Who Cleans The Billionaire Factory

We often make the point at The Lever that private equity has been a bad deal for public pension funds managing the retirement savings for unionized teachers, firefighters, police officers, and other government workers. State and local retirement systems have plowed fortunes into private equity, chasing higher returns that haven’t materialized, with high-fee investments that could soon blow up.

At the end of the day, the fees have primarily served to help make a small number of Wall Street executives exorbitantly rich — leading French economist Ludovic Phalippou to name the private equity industry “the Billionaire Factory.”

But then there’s the issue of what public pension officials are actually investing in when they hand government workers’ retirement savings over to private equity firms. What companies are private equity funds buying with workers’ money? Whose work supports the Billionaire Factory?

The answers to these questions are disturbing.

Last week, The Lever dove headfirst into this topic, which is at the heart of two of the darker stories in recent news.

In recent weeks, the Labor Department announced it fined a sanitation contract company, Packers Sanitation Services Inc., for employing more than a hundred children, some as young as 13, to clean slaughterhouses for giant meatpacking conglomerates.

The kids, reportedly mostly undocumented migrants, were using hazardous chemicals to sanitize dangerous machinery and blood-soaked floors — for a company that a 2017 Businessweek profile identified as potentially the most dangerous employer in America.

That Businessweek profile came out less than a year before the Blackstone Group, the world’s largest private equity firm, bought Packers. Blackstone’s CEO, conservative mega-donor Stephen Schwarzman, took home $1.3 billion last year.

The Labor Department is also reportedly investigating a contract baking manufacturer, Hearthside Food Solutions, for hiring migrant children in one of its factories, which manufacture and package snacks and cereal for some of the biggest brand-names in America like General Mills and Quaker Oats, following a New York Times exposé.

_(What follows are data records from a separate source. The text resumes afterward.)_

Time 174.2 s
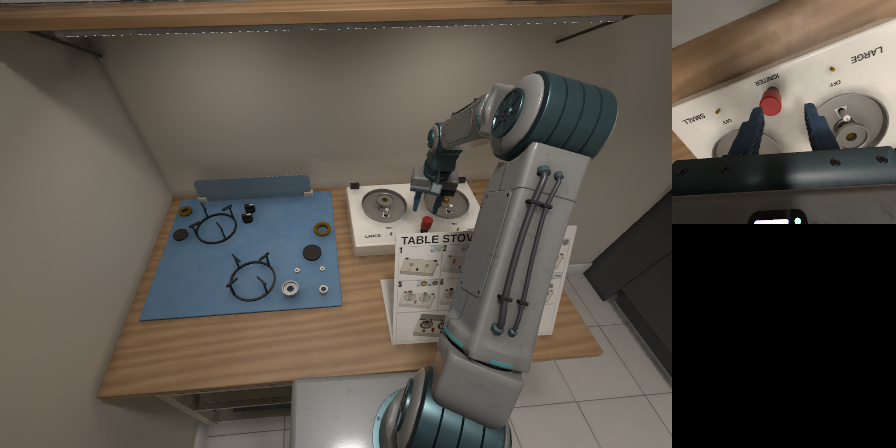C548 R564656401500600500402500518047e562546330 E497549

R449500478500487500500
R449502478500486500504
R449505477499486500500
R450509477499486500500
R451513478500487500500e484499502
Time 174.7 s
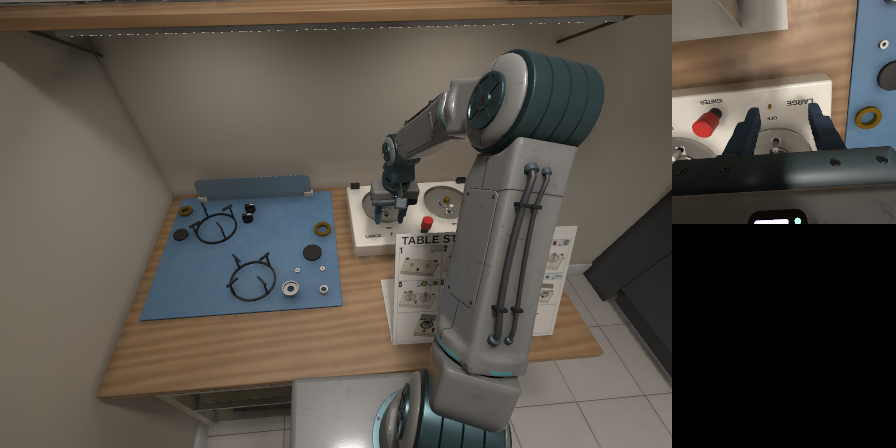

Both companies, Packers and Hearthside, have gone through a series of private equity acquisitions over the past two decades. Our report traced how government workers’ retirement dollars have helped fund many of those acquisitions along the way.

The Blackstone fund that bought Packers, for instance, received investments from state retirement systems in California, New York, and North Carolina.

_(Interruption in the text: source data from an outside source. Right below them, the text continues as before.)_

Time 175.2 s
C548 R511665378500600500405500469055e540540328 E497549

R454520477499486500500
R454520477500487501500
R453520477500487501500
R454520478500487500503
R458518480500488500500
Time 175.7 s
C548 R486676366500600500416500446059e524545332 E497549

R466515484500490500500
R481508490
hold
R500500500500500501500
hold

This is how public pension officials have chosen to deploy retirees’ savings — investing in private equity funds that are motivated to seek profits anywhere possible, no matter the social consequences — and that includes buying companies premised on outsourcing factory labor.

Investors in private equity funds can’t tell the future, and don’t know exactly how private equity funds will use their money. But public pension officials in Pennsylvania knew from the start that Packers’ first private equity buyer was eager to target the “industrial outsourcing” sector. They invested $100 million worth of workers’ savings in the fund, anyway.

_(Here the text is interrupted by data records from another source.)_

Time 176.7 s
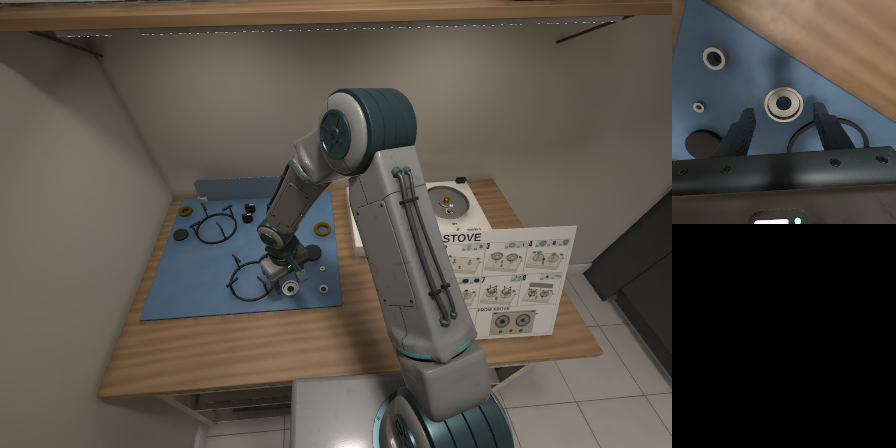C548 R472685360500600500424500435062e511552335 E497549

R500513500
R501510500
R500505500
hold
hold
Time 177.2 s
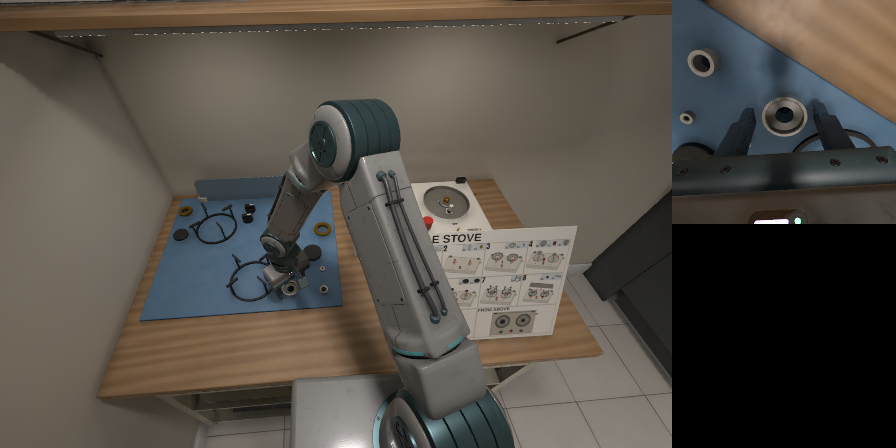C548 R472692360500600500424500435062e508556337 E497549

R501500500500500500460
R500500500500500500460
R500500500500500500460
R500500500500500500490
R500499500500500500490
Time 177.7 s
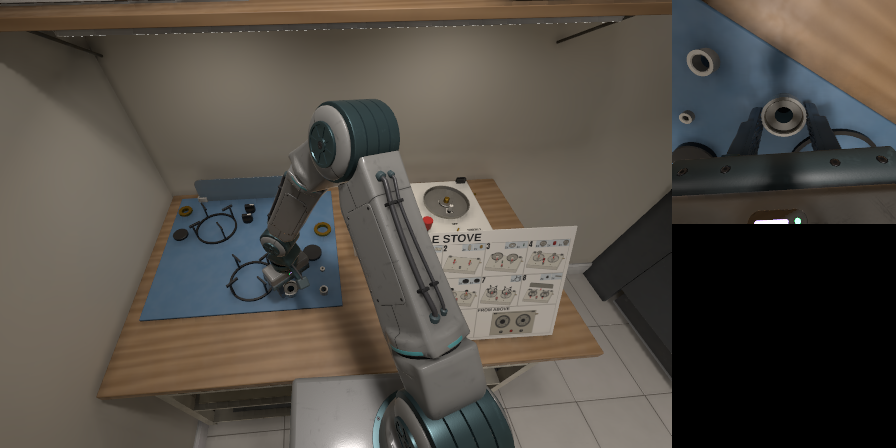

Outsourcing invariably means paying workers lower wages; outsourcing factory work inevitably means underpaying workers to perform hazardous jobs.

It should come as no surprise that Packers has reportedly relied heavily on undocumented workers to clean meatpacking plants, since the overnight sanitation workers get paid substantially less than workers on day shifts. Perhaps it should be equally unsurprising both Packers and Hearthside were eventually accused of illegally employing migrant children.

We already knew public employees were helping fund the Billionaire Factory. Now, we’ve learned who cleans it: the most vulnerable workers in America, including children, who are risking life and limb to make some of the wealthiest people in the world even richer.